Huh. The mortician is afraid of water bodies. This thrills me as I have spent hours upon wasted hours researching every cave diving accident ever recorded.
At "CAVE DIVING," her eyes get even wider. We realize we have a shared morbid obsession with cave diving. Yes, cave diving. I'm afraid of home invasion, cockroaches, my bathroom mirror, and cave diving. Think SCUBA diving in pitch black, completely still, underwater caves, entirely cut-off from direct access to the surface SHOULD SOMETHING GO WRONG.
No, no, neither of us ever WANT to go cave diving -- called one of the most dangerous sports a human can embark upon -- but for some of us, like watching "The Conjuring" or for me, "The Strangers," it is a stomach-churning fascination that we can't look away from.
An especially horrifying accident happened in South Africa when a very experienced dive master, David Shaw, with hundreds of hours behind him, dove down into a cave to retrieve a body. Something went wrong, and in the process of retrieving the body, he ran out of air and died. The worst part is that his death was captured on his very own video camera.
Caitlin shakes her head, "Nope. Can't."
You can find it on YouTube, but there is no way in hell I'm posting it here. Carl Tanzler's corpse bride -- sure! Cave diving body retrieval gone wrong? Nope. Can't.
"Ugh, and the bodies down there are perfectly preserved. They could be there for decades, and look THE SAME as when they died." She shivers.
"You can be swimming around, and you turn down a tunnel or something and THERE IT IS -"

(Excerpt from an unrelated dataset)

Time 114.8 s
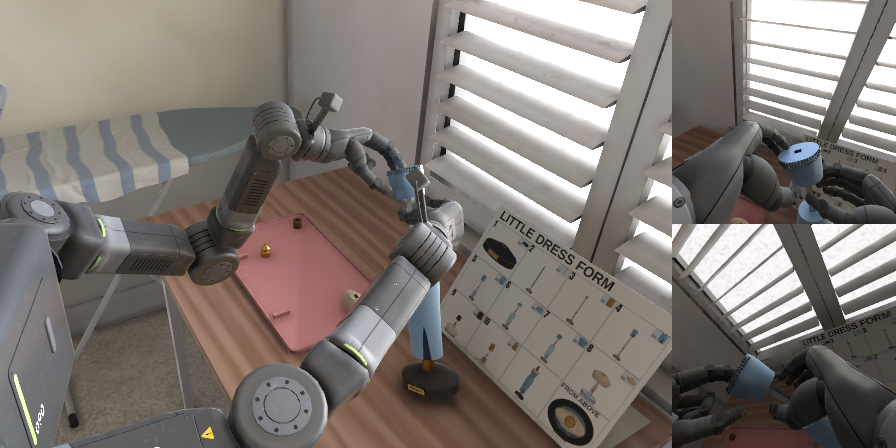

"- JUST WAITING FOR YOU," I blurt out.
I don't know why it was surprising, but we shared that stony moment where you look at another and think, "Oh...you're like this, too."
Of course there's more to Caitlin than cave diving accidents and Heavy D.
Her mission as the poster child for the death acceptance movement involves opening her own mortuary and educating the masses on how to prepare a dead body in one's own home should the occasion arise. Essentially Caitlin wants to remove fear from the death equation.
"People are taught to think corpses are dangerous, or scary", she explains. "It's living people that can be dangerous and scary, corpses are benign and beautiful. And taking care of them yourself is an incredible experience we just don't have anymore."
As easily spooked as I am, talking with Caitlin in her funny, upbeat, no-nonsense manner, she has a way of making corpses, decomposition, burial, or lack thereof (both of us have a desire to be left to nature, preferably eaten by animals, after death), sound rather appealing.
"Louise, Louise...you just have to keep telling your husband every day that you want your body to be eaten by animals. Be calm about it or whatever, but don't stop until he agrees to do it!" And like a Fairy Death Mother, she strengthens my resolve.
In Caitlin's world there are no apparitions, or walking dead, or EVPs. She doesn't deal in scary stories or Creepy Corners. Contacting the dead means something very different. To her there is only the acceptance, even the comfort, that we are all going to die, and you can either deny it or embrace, accept, and understand what happens to the body post-mortem -- it doesn't have to be scary, it can even be lovely.
Caitlin and her forum, Order of the Good Death are working very hard to bring you to the latter.
As our evening came to a close and we bid farewell to our "morgue reporter" bartender, we started making our way through the "rough part" of Chinatown, as her dad put it, back to Caitlin's car. Giggling about how exactly "not rough" Chinatown was, we joked how it would be delicious clickbait if the Creepy Corner lady was found dead in the company of The Mortician.
Laughing her big, clear laugh, she walked steadily onward saying, "Wouldn't that be perfect?"